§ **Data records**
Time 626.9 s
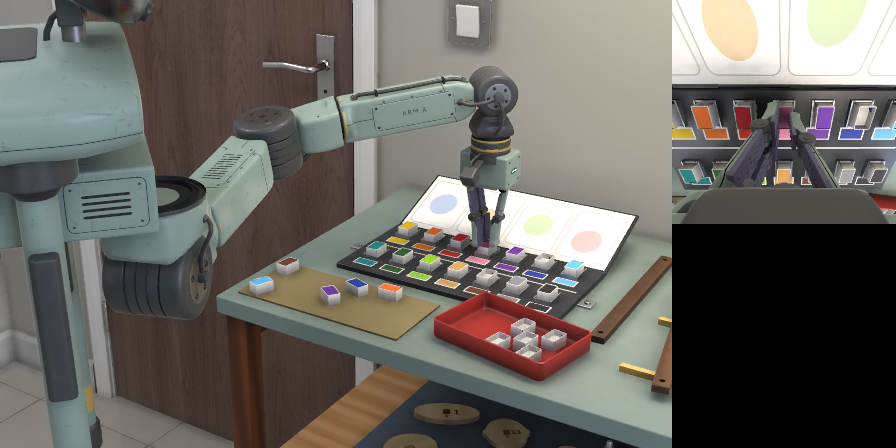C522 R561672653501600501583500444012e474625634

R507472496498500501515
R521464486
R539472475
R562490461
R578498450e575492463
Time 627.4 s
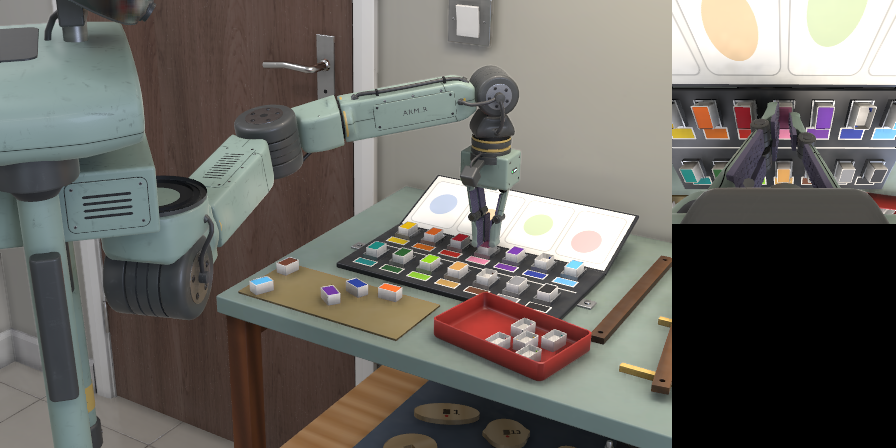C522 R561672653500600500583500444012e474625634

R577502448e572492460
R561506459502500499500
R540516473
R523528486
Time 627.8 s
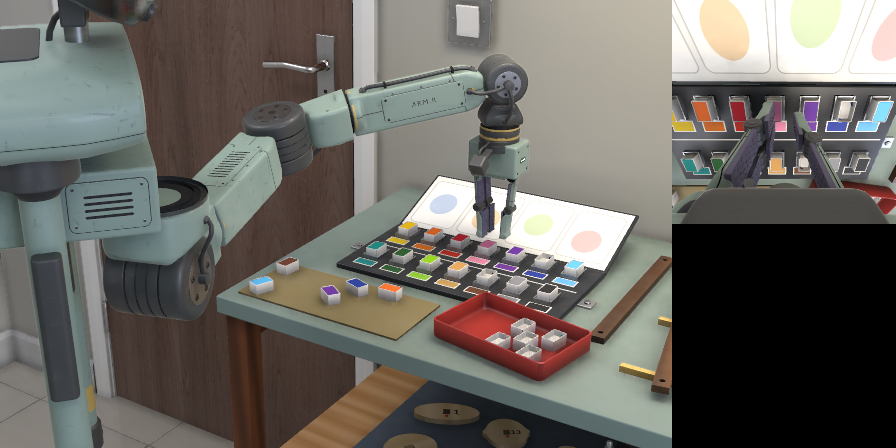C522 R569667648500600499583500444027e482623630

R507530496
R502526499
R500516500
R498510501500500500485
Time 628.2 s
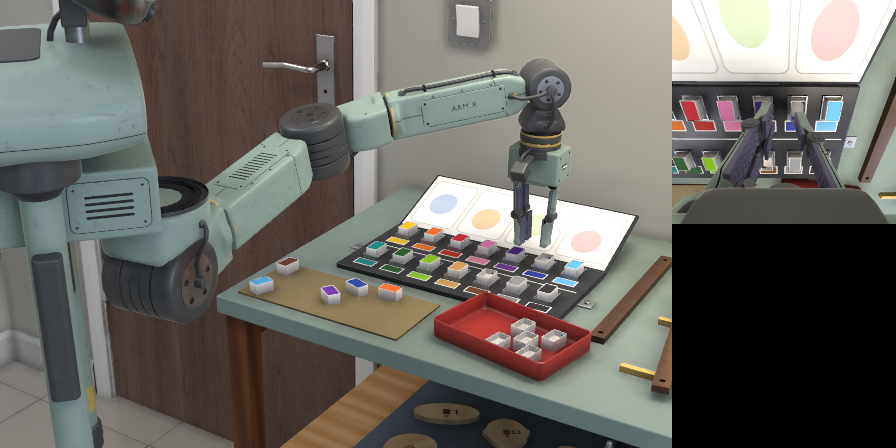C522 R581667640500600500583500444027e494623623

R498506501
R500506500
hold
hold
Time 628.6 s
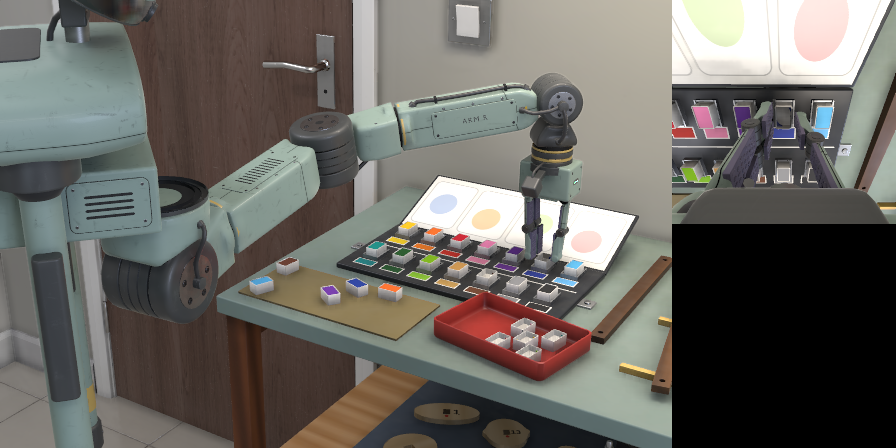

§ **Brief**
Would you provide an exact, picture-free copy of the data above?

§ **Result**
Time 626.9 s
C522 R561672653501600501583500444012e474625634

R507472496498500501515
R521464486
R539472475
R562490461
R578498450e575492463
Time 627.4 s
C522 R561672653500600500583500444012e474625634

R577502448e572492460
R561506459502500499500
R540516473
R523528486
Time 627.8 s
C522 R569667648500600499583500444027e482623630

R507530496
R502526499
R500516500
R498510501500500500485
Time 628.2 s
C522 R581667640500600500583500444027e494623623

R498506501
R500506500
hold
hold
Time 628.6 s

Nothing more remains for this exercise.